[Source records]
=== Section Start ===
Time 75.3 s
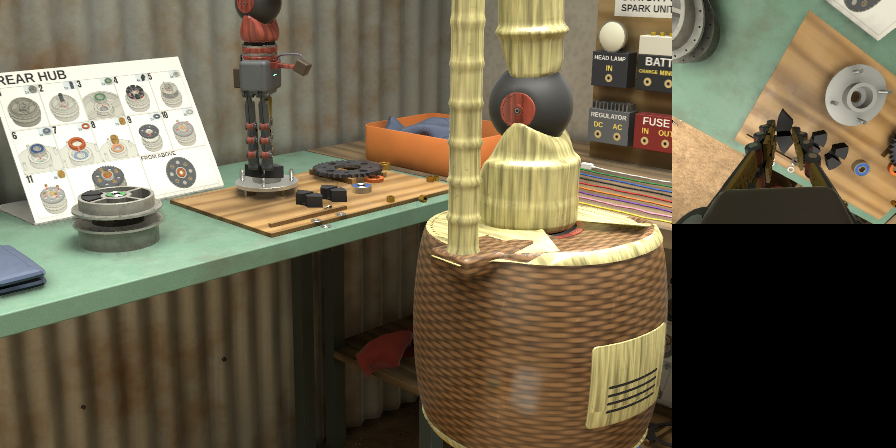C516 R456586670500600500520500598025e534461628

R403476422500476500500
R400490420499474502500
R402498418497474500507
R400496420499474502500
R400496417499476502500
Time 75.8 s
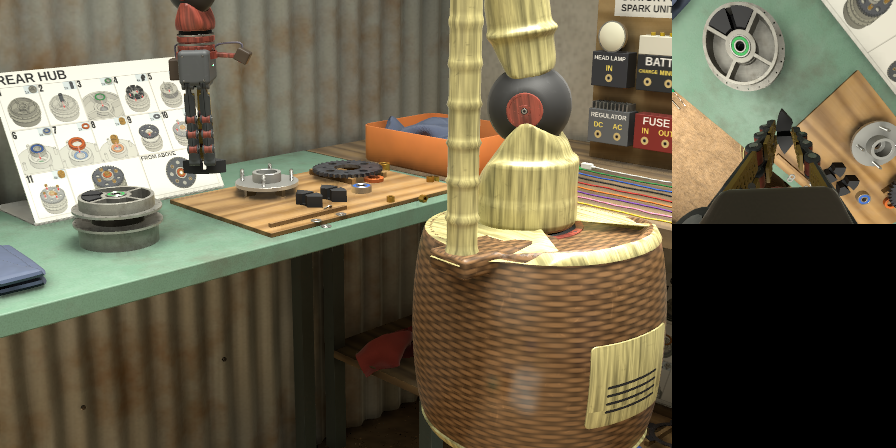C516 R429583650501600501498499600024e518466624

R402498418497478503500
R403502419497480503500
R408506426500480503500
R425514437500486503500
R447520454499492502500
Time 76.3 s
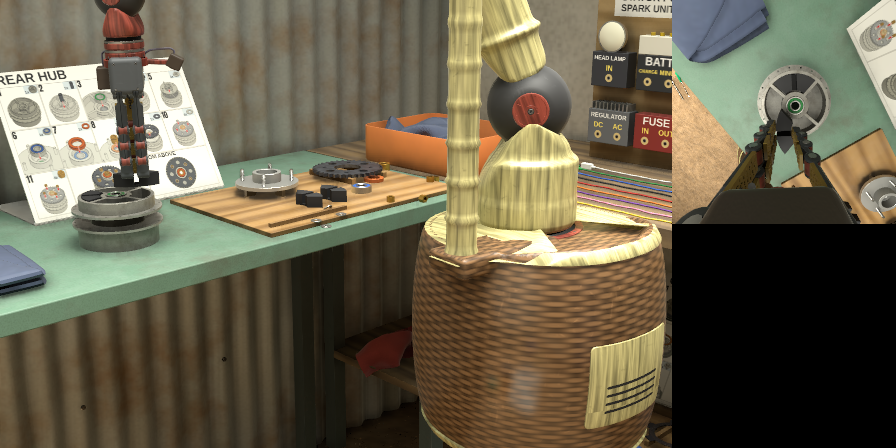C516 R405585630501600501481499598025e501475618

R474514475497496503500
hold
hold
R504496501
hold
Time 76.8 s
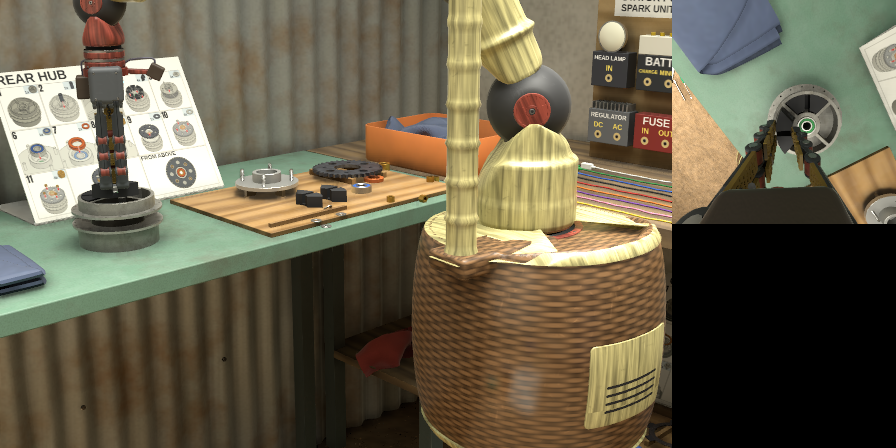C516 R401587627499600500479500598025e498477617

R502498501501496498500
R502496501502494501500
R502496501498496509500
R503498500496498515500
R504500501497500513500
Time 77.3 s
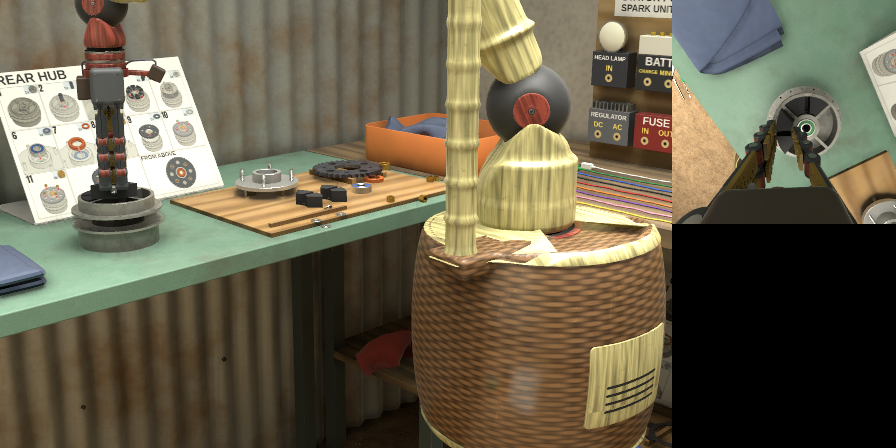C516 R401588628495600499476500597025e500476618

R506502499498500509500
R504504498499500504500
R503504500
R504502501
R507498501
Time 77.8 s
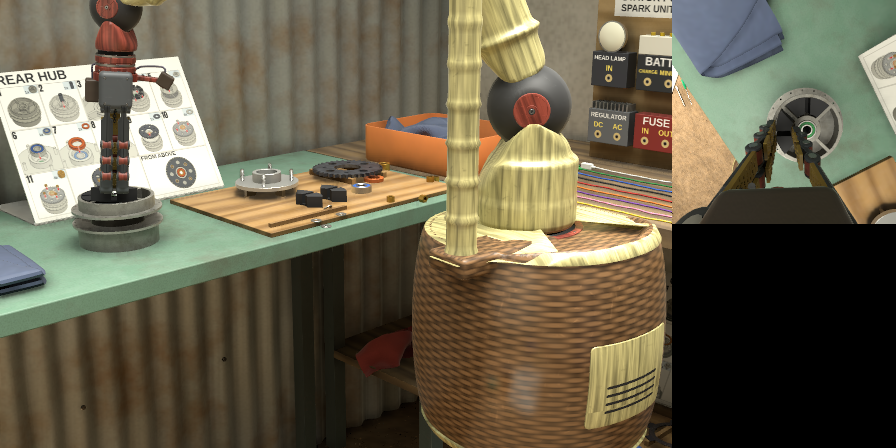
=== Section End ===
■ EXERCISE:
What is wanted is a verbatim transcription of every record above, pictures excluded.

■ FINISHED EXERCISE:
Time 75.3 s
C516 R456586670500600500520500598025e534461628

R403476422500476500500
R400490420499474502500
R402498418497474500507
R400496420499474502500
R400496417499476502500
Time 75.8 s
C516 R429583650501600501498499600024e518466624

R402498418497478503500
R403502419497480503500
R408506426500480503500
R425514437500486503500
R447520454499492502500
Time 76.3 s
C516 R405585630501600501481499598025e501475618

R474514475497496503500
hold
hold
R504496501
hold
Time 76.8 s
C516 R401587627499600500479500598025e498477617

R502498501501496498500
R502496501502494501500
R502496501498496509500
R503498500496498515500
R504500501497500513500
Time 77.3 s
C516 R401588628495600499476500597025e500476618

R506502499498500509500
R504504498499500504500
R503504500
R504502501
R507498501
Time 77.8 s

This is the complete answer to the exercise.